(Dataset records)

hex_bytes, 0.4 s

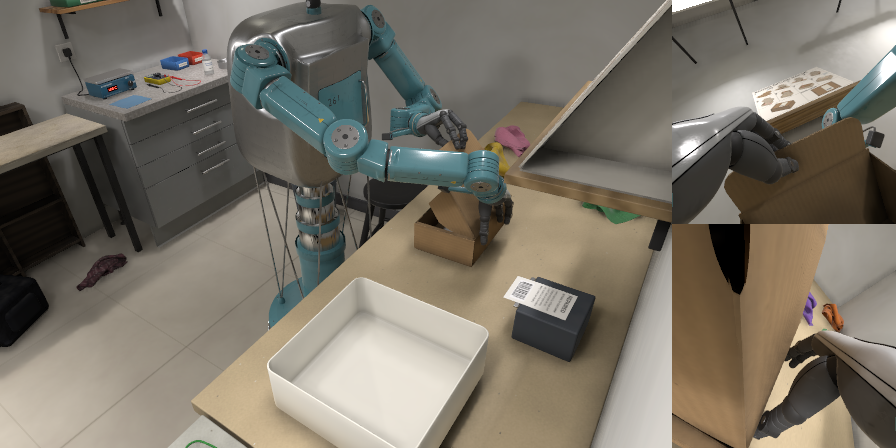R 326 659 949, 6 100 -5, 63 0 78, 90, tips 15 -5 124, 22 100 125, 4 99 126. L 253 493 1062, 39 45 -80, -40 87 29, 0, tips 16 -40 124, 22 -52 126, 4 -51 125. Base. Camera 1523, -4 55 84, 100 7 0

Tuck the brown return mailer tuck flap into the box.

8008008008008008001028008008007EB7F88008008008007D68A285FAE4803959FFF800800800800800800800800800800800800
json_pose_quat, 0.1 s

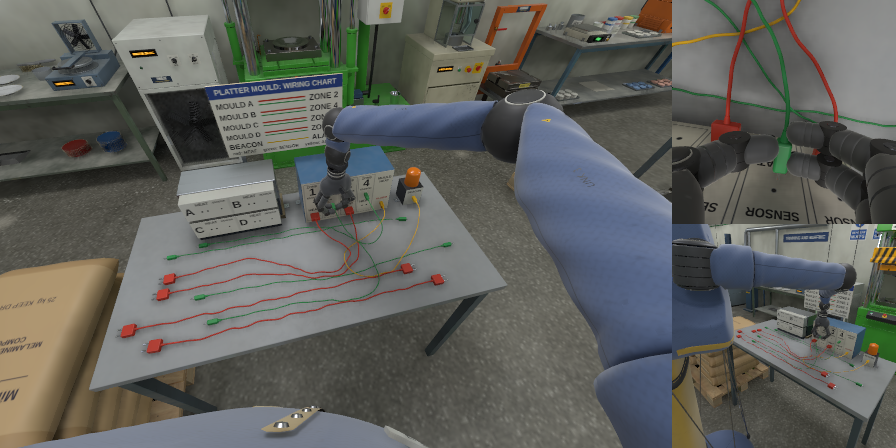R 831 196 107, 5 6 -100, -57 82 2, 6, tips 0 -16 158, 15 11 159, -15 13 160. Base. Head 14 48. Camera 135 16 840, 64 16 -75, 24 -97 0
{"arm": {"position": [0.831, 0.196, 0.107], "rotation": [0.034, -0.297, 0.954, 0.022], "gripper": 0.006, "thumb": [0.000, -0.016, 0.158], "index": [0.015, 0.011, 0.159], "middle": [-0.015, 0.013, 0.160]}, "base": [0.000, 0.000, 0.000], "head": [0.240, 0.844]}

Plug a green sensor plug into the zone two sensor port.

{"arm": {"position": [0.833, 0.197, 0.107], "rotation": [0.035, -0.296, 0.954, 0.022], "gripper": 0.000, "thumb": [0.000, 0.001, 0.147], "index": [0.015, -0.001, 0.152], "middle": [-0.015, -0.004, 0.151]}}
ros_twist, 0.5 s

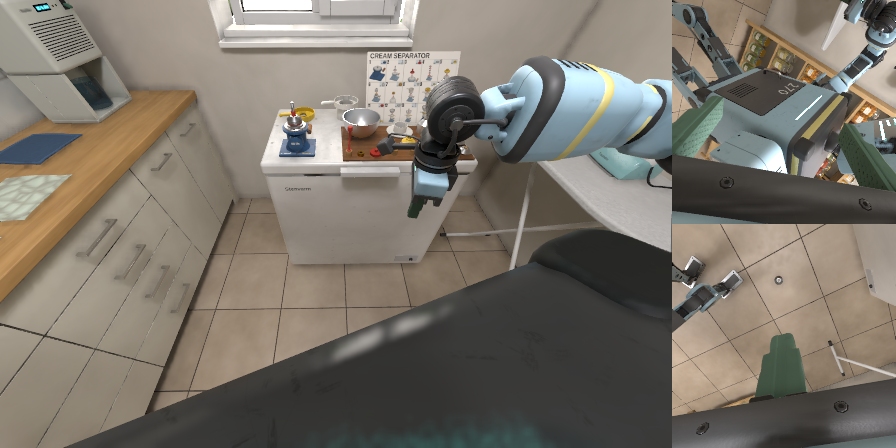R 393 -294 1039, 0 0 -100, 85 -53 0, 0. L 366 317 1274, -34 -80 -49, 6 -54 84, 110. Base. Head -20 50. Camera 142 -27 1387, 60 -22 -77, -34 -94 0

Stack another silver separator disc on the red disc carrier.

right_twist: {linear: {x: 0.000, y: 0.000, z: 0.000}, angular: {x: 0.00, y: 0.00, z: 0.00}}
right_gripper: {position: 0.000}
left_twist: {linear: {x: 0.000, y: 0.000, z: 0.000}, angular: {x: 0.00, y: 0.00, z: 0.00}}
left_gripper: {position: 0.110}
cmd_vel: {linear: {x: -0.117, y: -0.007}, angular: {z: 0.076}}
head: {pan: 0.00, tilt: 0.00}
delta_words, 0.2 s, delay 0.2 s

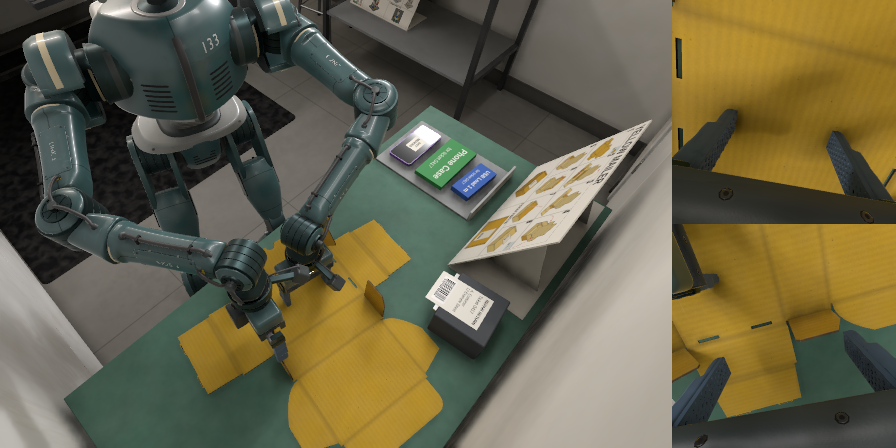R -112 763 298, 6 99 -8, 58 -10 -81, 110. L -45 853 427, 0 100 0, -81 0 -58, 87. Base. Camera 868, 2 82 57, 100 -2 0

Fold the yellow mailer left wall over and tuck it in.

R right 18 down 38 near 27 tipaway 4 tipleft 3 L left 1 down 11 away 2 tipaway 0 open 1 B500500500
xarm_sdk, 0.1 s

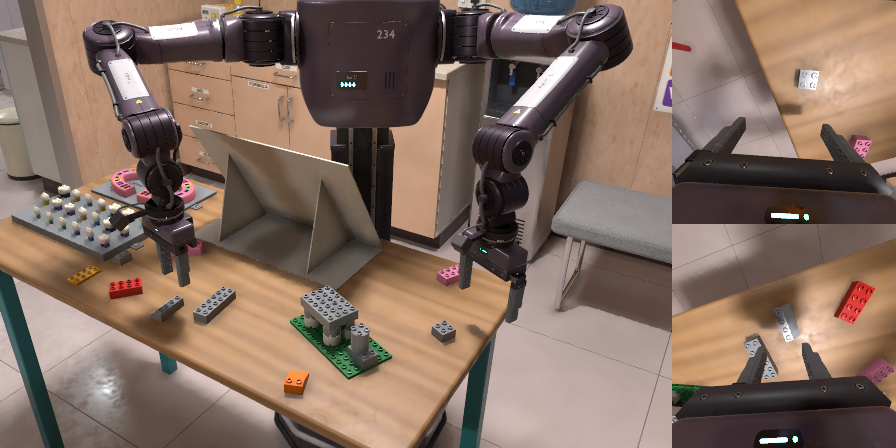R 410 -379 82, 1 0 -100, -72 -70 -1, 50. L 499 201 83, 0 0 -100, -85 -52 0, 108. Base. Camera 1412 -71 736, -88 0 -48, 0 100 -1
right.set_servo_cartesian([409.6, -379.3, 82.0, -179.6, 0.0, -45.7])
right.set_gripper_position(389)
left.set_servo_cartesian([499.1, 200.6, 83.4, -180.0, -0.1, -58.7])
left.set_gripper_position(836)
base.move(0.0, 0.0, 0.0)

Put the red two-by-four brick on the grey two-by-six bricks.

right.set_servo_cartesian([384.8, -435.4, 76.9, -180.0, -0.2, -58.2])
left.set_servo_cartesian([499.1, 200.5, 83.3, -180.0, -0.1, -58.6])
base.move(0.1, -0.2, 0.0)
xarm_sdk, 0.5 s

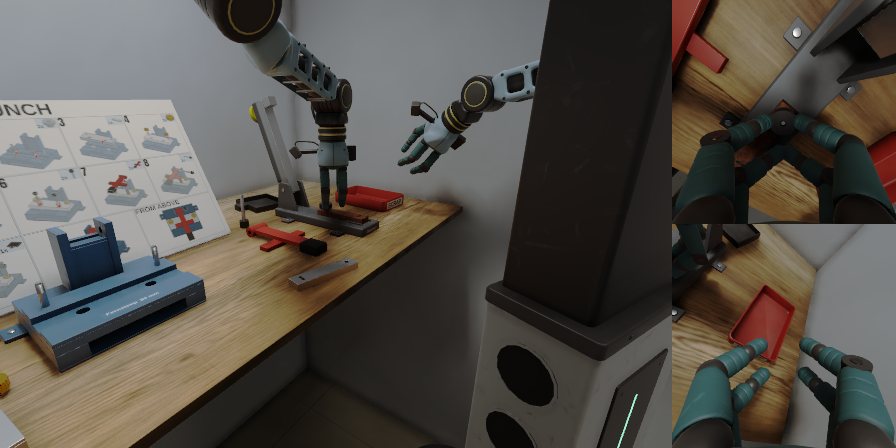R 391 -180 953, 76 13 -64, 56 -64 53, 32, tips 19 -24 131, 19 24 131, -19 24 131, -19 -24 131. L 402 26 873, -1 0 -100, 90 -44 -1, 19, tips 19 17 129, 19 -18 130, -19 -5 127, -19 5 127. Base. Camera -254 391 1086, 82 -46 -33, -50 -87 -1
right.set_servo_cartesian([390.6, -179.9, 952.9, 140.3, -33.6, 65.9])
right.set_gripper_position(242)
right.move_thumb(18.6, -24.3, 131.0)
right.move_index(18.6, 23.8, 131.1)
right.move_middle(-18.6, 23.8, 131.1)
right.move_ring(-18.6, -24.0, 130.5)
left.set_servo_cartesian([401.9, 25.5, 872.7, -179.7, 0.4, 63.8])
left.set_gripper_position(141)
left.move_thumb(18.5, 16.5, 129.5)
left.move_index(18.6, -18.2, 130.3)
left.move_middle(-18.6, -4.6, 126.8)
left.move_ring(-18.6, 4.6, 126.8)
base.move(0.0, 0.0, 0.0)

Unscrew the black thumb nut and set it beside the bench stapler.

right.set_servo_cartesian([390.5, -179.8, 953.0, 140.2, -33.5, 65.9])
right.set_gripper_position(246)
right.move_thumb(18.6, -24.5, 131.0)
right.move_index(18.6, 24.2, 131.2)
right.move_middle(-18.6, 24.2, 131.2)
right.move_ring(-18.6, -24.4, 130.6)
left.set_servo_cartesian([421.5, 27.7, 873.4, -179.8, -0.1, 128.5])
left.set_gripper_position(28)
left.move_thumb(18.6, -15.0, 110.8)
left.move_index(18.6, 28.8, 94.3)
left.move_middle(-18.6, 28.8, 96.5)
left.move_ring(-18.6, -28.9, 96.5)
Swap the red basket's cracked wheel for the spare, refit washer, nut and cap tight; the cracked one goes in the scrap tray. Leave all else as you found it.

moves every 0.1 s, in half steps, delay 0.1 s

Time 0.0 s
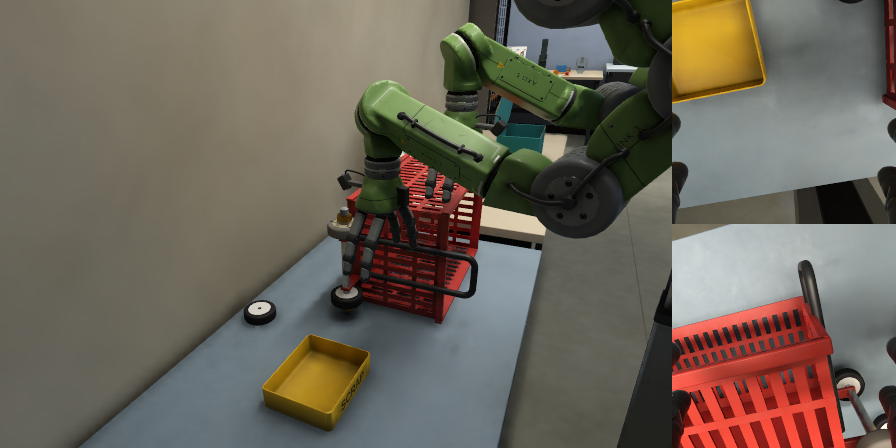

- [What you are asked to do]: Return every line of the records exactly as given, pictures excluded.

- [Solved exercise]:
hex_bytes, 0.4 s

R 326 659 949, 6 100 -5, 63 0 78, 90, tips 15 -5 124, 22 100 125, 4 99 126. L 253 493 1062, 39 45 -80, -40 87 29, 0, tips 16 -40 124, 22 -52 126, 4 -51 125. Base. Camera 1523, -4 55 84, 100 7 0

Tuck the brown return mailer tuck flap into the box.

8008008008008008001028008008007EB7F88008008008007D68A285FAE4803959FFF800800800800800800800800800800800800
json_pose_quat, 0.1 s

R 831 196 107, 5 6 -100, -57 82 2, 6, tips 0 -16 158, 15 11 159, -15 13 160. Base. Head 14 48. Camera 135 16 840, 64 16 -75, 24 -97 0
{"arm": {"position": [0.831, 0.196, 0.107], "rotation": [0.034, -0.297, 0.954, 0.022], "gripper": 0.006, "thumb": [0.000, -0.016, 0.158], "index": [0.015, 0.011, 0.159], "middle": [-0.015, 0.013, 0.160]}, "base": [0.000, 0.000, 0.000], "head": [0.240, 0.844]}

Plug a green sensor plug into the zone two sensor port.

{"arm": {"position": [0.833, 0.197, 0.107], "rotation": [0.035, -0.296, 0.954, 0.022], "gripper": 0.000, "thumb": [0.000, 0.001, 0.147], "index": [0.015, -0.001, 0.152], "middle": [-0.015, -0.004, 0.151]}}
ros_twist, 0.5 s

R 393 -294 1039, 0 0 -100, 85 -53 0, 0. L 366 317 1274, -34 -80 -49, 6 -54 84, 110. Base. Head -20 50. Camera 142 -27 1387, 60 -22 -77, -34 -94 0

Stack another silver separator disc on the red disc carrier.

right_twist: {linear: {x: 0.000, y: 0.000, z: 0.000}, angular: {x: 0.00, y: 0.00, z: 0.00}}
right_gripper: {position: 0.000}
left_twist: {linear: {x: 0.000, y: 0.000, z: 0.000}, angular: {x: 0.00, y: 0.00, z: 0.00}}
left_gripper: {position: 0.110}
cmd_vel: {linear: {x: -0.117, y: -0.007}, angular: {z: 0.076}}
head: {pan: 0.00, tilt: 0.00}
delta_words, 0.2 s, delay 0.2 s

R -112 763 298, 6 99 -8, 58 -10 -81, 110. L -45 853 427, 0 100 0, -81 0 -58, 87. Base. Camera 868, 2 82 57, 100 -2 0

Fold the yellow mailer left wall over and tuck it in.

R right 18 down 38 near 27 tipaway 4 tipleft 3 L left 1 down 11 away 2 tipaway 0 open 1 B500500500
xarm_sdk, 0.1 s

R 410 -379 82, 1 0 -100, -72 -70 -1, 50. L 499 201 83, 0 0 -100, -85 -52 0, 108. Base. Camera 1412 -71 736, -88 0 -48, 0 100 -1
right.set_servo_cartesian([409.6, -379.3, 82.0, -179.6, 0.0, -45.7])
right.set_gripper_position(389)
left.set_servo_cartesian([499.1, 200.6, 83.4, -180.0, -0.1, -58.7])
left.set_gripper_position(836)
base.move(0.0, 0.0, 0.0)

Put the red two-by-four brick on the grey two-by-six bricks.

right.set_servo_cartesian([384.8, -435.4, 76.9, -180.0, -0.2, -58.2])
left.set_servo_cartesian([499.1, 200.5, 83.3, -180.0, -0.1, -58.6])
base.move(0.1, -0.2, 0.0)
xarm_sdk, 0.5 s

R 391 -180 953, 76 13 -64, 56 -64 53, 32, tips 19 -24 131, 19 24 131, -19 24 131, -19 -24 131. L 402 26 873, -1 0 -100, 90 -44 -1, 19, tips 19 17 129, 19 -18 130, -19 -5 127, -19 5 127. Base. Camera -254 391 1086, 82 -46 -33, -50 -87 -1
right.set_servo_cartesian([390.6, -179.9, 952.9, 140.3, -33.6, 65.9])
right.set_gripper_position(242)
right.move_thumb(18.6, -24.3, 131.0)
right.move_index(18.6, 23.8, 131.1)
right.move_middle(-18.6, 23.8, 131.1)
right.move_ring(-18.6, -24.0, 130.5)
left.set_servo_cartesian([401.9, 25.5, 872.7, -179.7, 0.4, 63.8])
left.set_gripper_position(141)
left.move_thumb(18.5, 16.5, 129.5)
left.move_index(18.6, -18.2, 130.3)
left.move_middle(-18.6, -4.6, 126.8)
left.move_ring(-18.6, 4.6, 126.8)
base.move(0.0, 0.0, 0.0)

Unscrew the black thumb nut and set it beside the bench stapler.

right.set_servo_cartesian([390.5, -179.8, 953.0, 140.2, -33.5, 65.9])
right.set_gripper_position(246)
right.move_thumb(18.6, -24.5, 131.0)
right.move_index(18.6, 24.2, 131.2)
right.move_middle(-18.6, 24.2, 131.2)
right.move_ring(-18.6, -24.4, 130.6)
left.set_servo_cartesian([421.5, 27.7, 873.4, -179.8, -0.1, 128.5])
left.set_gripper_position(28)
left.move_thumb(18.6, -15.0, 110.8)
left.move_index(18.6, 28.8, 94.3)
left.move_middle(-18.6, 28.8, 96.5)
left.move_ring(-18.6, -28.9, 96.5)
Swap the red basket's cracked wheel for the spare, refit washer, nut and cap tight; the cracked one goes in the scrap tray. Leave all else as you found it.

moves every 0.1 s, in half steps, delay 0.1 s

Time 0.0 s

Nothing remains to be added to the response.